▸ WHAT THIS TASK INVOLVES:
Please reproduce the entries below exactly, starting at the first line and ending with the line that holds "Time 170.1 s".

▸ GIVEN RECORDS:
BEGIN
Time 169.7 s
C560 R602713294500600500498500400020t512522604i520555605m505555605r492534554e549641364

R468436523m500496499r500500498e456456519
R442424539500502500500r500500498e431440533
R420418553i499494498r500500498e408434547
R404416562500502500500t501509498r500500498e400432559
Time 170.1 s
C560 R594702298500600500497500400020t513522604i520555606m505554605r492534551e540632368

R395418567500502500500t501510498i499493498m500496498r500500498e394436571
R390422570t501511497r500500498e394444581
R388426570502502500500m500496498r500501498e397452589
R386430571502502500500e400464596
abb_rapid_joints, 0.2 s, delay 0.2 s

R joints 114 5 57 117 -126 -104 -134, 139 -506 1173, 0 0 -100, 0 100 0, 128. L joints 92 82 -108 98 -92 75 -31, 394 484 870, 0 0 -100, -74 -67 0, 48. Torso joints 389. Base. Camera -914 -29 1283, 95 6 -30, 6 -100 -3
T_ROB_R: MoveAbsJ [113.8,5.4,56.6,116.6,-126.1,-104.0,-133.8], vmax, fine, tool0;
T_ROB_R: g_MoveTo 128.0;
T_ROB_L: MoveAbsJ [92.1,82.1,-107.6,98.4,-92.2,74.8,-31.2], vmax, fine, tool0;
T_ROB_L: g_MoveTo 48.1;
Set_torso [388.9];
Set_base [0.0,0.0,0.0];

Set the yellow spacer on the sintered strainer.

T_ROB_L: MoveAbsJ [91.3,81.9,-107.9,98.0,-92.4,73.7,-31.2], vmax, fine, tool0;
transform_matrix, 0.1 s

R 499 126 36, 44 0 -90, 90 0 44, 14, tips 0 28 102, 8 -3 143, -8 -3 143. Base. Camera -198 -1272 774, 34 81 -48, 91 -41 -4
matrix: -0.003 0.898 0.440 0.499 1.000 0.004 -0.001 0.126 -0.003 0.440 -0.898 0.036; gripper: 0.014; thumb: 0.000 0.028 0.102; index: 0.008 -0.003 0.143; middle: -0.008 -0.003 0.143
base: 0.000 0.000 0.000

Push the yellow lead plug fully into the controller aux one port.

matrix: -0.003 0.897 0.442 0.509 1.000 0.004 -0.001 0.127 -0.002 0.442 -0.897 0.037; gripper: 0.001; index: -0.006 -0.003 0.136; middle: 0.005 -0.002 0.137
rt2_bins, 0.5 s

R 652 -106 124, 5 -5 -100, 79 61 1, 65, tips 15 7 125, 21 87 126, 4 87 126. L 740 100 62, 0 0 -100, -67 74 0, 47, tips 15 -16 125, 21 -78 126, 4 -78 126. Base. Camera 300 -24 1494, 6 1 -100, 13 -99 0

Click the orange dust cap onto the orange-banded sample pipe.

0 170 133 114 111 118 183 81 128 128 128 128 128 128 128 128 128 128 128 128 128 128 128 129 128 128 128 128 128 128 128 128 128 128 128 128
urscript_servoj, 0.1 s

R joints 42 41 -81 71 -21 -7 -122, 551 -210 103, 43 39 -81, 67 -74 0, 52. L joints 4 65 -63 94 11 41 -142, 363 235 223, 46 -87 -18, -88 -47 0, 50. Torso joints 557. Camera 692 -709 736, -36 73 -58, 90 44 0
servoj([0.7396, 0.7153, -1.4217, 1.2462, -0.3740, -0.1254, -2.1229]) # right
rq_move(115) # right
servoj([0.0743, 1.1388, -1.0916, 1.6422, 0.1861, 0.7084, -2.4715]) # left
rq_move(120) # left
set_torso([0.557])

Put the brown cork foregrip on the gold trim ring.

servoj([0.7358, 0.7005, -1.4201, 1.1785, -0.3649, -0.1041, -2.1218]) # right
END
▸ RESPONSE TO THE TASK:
Time 169.7 s
C560 R602713294500600500498500400020t512522604i520555605m505555605r492534554e549641364

R468436523m500496499r500500498e456456519
R442424539500502500500r500500498e431440533
R420418553i499494498r500500498e408434547
R404416562500502500500t501509498r500500498e400432559
Time 170.1 s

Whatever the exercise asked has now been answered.